If such needs seems justified, then careful rules could be worked out, and incorporated in the Federal Rules of Criminal Procedure, for the interrogation of prisoners while in the custody of police officers. Coupled with such a procedure, we could enact a law similar to S. 3325, proposed by Senator Morse, providing that statements and confessions would not be acceptable in court without proof that the subject had been informed of his rights. We might very well give serious attention to the English rules promulgated in 1912 by the Court of King's Bench, at the request of civil authorities. They are usually referred to as the judges' rules to govern the conduct of the police in interrogating suspects and prisoners.

I would like to submit for the record a copy of these rules. I think they are too lengthy for reading during my testimony.

Senator LANGER. They will be made part of the record. (The rules read as follows:)

RULES PROMULGATED BY THE COURT OF KING'S BENCH IN 1912 To GOVERN THE CONDUCT OF THE POLICE IN INTERROGATING SUSPECTS AND PRISONERS

1. When a police officer is endeavoring to discover the author of a crime, there is no objection to his putting questions in respect thereof to any person or persons, whether suspected or not, from whom he thinks that useful information can be obtained.

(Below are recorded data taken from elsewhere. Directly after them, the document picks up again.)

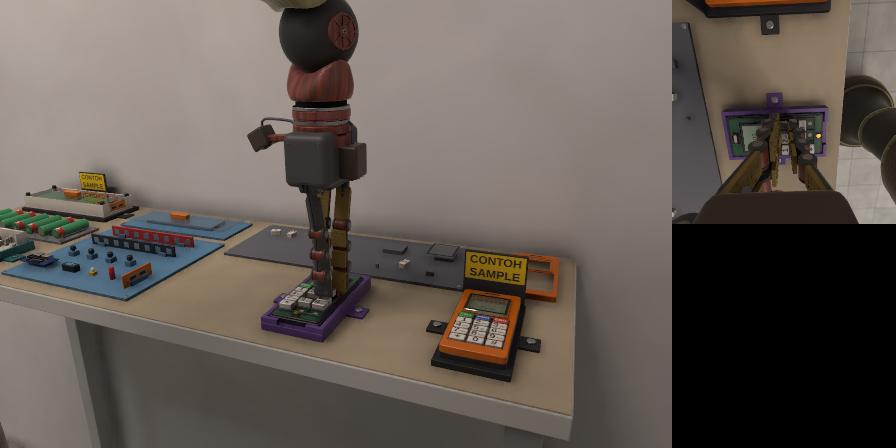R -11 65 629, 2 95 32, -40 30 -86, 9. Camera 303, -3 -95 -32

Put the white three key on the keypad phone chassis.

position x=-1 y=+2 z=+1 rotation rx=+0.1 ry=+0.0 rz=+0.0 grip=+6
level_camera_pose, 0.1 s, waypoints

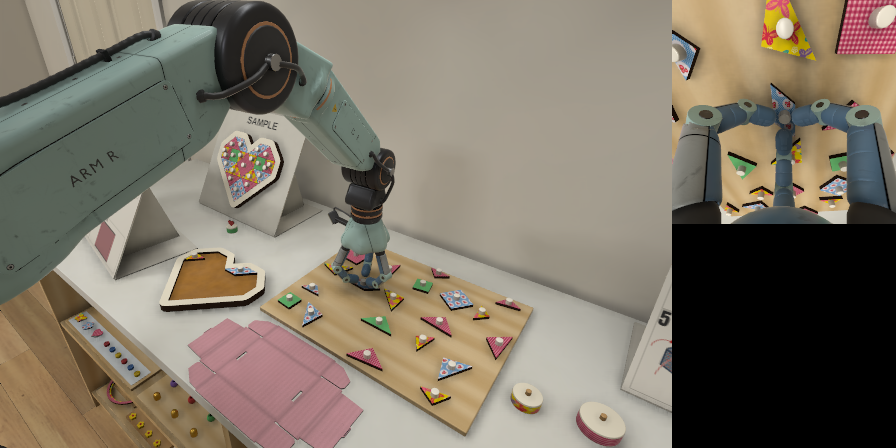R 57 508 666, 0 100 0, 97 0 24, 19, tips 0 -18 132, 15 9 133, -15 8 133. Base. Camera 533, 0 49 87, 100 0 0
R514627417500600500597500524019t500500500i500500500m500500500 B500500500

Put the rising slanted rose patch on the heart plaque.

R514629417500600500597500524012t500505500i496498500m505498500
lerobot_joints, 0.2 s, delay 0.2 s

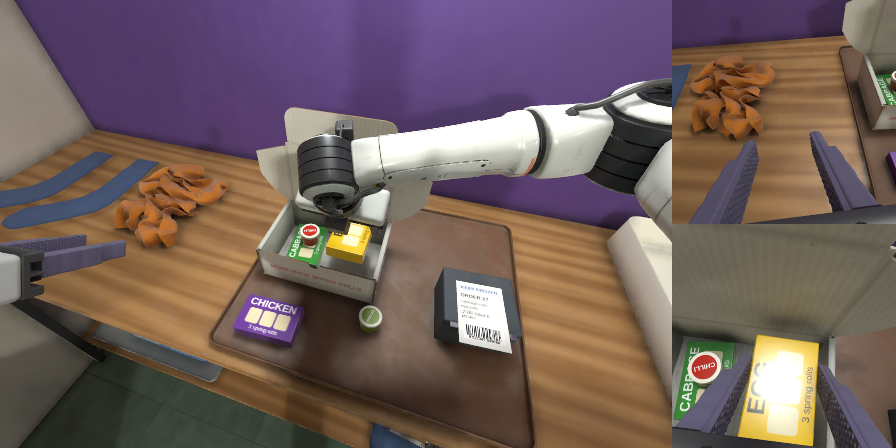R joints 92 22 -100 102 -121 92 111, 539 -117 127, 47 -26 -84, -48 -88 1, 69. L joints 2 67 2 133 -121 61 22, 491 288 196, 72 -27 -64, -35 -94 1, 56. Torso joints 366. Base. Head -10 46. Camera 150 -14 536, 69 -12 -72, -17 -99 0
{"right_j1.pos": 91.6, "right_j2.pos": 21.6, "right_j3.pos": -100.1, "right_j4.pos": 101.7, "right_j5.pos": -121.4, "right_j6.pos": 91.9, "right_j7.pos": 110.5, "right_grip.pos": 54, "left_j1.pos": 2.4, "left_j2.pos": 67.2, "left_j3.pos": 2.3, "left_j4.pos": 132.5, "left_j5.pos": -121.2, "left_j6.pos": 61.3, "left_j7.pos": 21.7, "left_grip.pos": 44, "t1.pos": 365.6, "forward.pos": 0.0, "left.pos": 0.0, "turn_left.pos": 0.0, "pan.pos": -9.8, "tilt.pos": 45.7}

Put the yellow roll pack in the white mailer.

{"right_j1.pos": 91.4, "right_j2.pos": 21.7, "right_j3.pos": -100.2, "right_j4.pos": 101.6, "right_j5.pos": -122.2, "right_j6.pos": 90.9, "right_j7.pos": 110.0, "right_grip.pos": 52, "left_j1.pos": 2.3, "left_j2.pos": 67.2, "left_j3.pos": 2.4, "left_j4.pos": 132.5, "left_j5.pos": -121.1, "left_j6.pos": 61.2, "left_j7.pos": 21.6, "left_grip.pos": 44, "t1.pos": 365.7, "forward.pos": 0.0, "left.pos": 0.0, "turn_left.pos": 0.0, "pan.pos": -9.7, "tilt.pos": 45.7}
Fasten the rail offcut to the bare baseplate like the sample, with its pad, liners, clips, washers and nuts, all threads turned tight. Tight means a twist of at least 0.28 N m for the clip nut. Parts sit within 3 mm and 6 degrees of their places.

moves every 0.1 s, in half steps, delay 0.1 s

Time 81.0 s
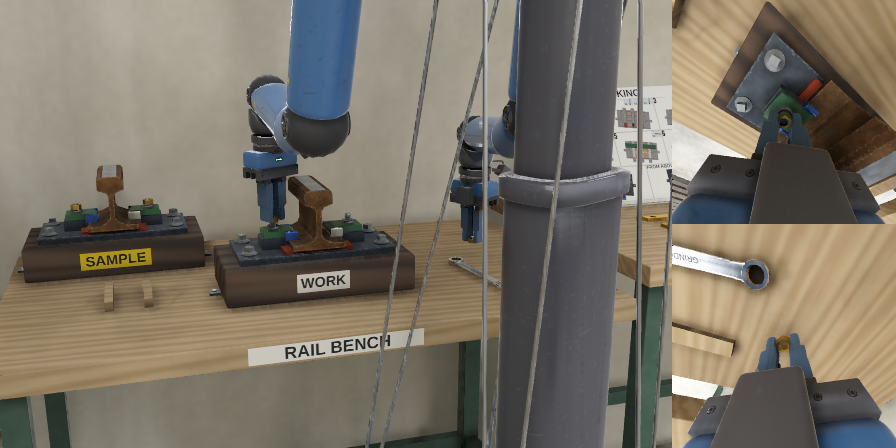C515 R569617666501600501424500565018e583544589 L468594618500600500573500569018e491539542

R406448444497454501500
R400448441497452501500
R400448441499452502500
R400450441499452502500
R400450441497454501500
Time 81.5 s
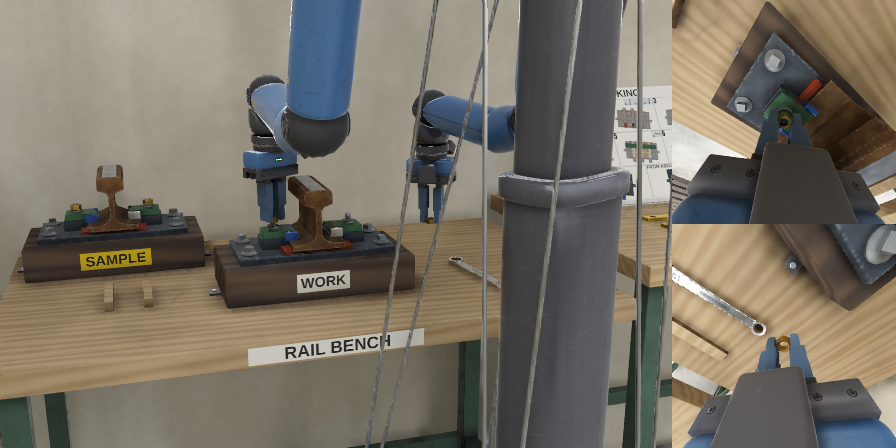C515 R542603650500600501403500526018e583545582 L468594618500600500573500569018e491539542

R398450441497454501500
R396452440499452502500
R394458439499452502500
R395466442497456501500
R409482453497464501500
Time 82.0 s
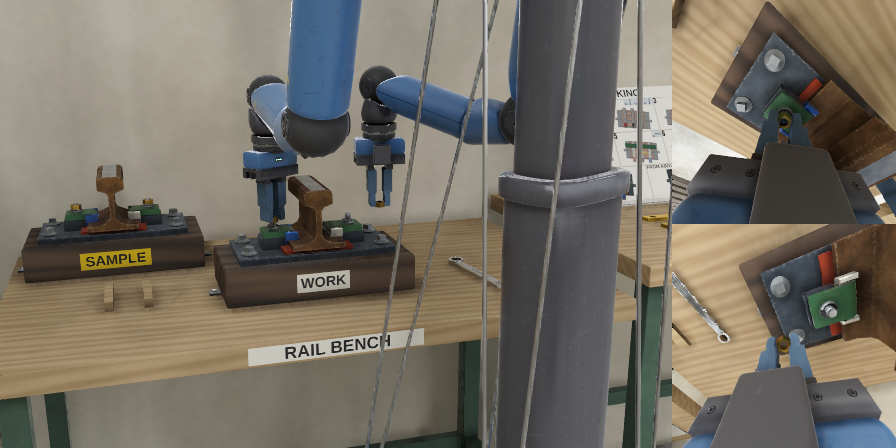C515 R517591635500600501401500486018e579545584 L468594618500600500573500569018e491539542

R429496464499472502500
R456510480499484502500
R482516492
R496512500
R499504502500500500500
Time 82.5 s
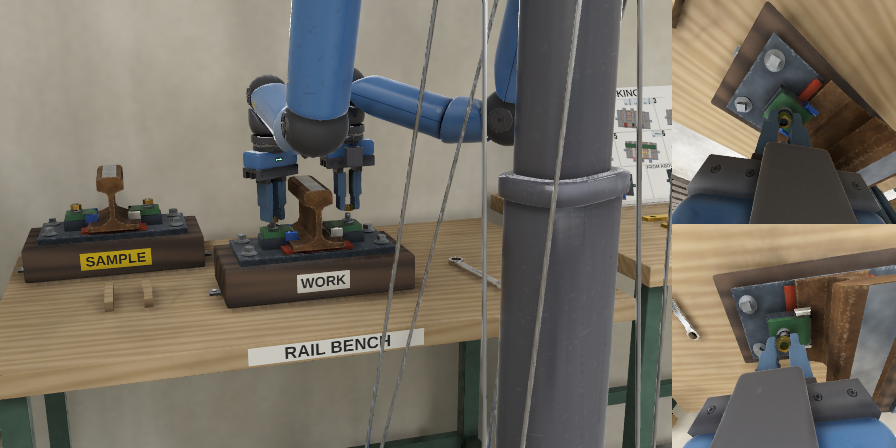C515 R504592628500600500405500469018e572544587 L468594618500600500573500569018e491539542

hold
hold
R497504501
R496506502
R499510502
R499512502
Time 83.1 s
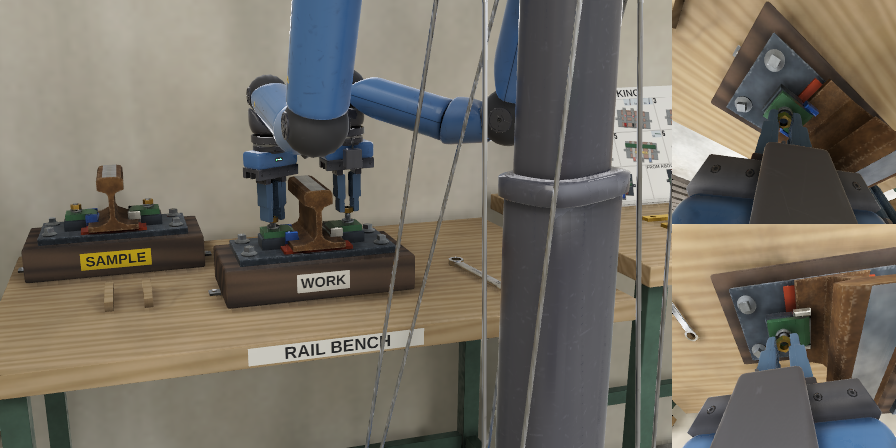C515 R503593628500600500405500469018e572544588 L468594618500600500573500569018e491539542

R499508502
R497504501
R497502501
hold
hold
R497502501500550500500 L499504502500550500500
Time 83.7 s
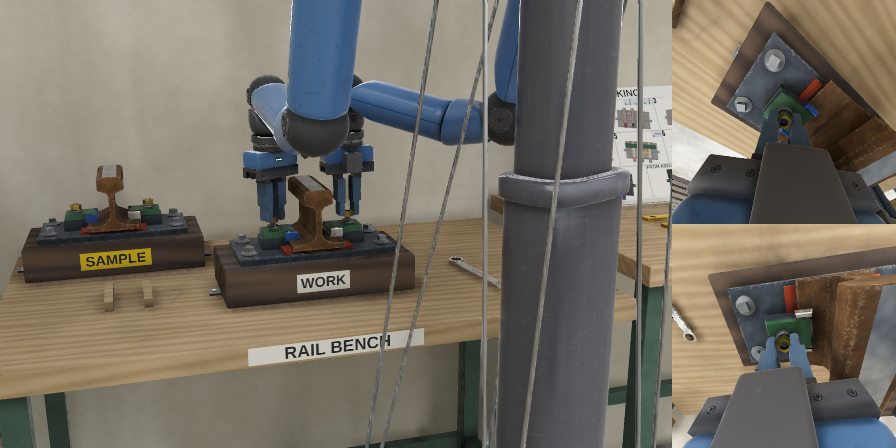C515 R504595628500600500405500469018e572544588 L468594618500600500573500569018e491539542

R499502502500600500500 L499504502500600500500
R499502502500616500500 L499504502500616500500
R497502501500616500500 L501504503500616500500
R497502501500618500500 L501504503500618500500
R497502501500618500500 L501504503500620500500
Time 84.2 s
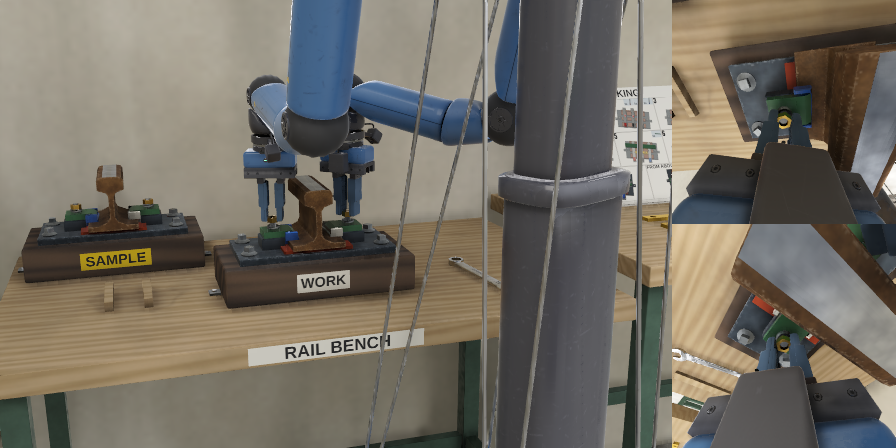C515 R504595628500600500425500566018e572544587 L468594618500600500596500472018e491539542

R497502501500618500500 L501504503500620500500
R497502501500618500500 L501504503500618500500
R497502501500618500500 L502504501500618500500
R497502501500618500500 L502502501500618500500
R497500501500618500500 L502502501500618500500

2. Whenever a police officer has made up his mind to charge a person with a crime, he should first caution such person before asking him any questions, or any further questions, as the case may be.

3. Persons in custody should not be questioned without the usual caution being first administered.

4. If the prisoner wishes to volunteer any statement, the usual caution should be administered. It is desirable that the last two words of such caution should be omitted, and that the caution should end with the words "be given in evidence."

5. The caution to be administered to a prisoner, when he is formally charged, should therefore be in the following words: "Do you wish to say anything in answer to the charge? You are not obliged to say anything unless you wish to do so, but whatever you say will be taken down in writing and may be given in evidence." Care should be taken to avoid any suggestion that his answers can only be used in evidence against him, as this may prevent an innocent person making a statement which might assist to clear him of the charge.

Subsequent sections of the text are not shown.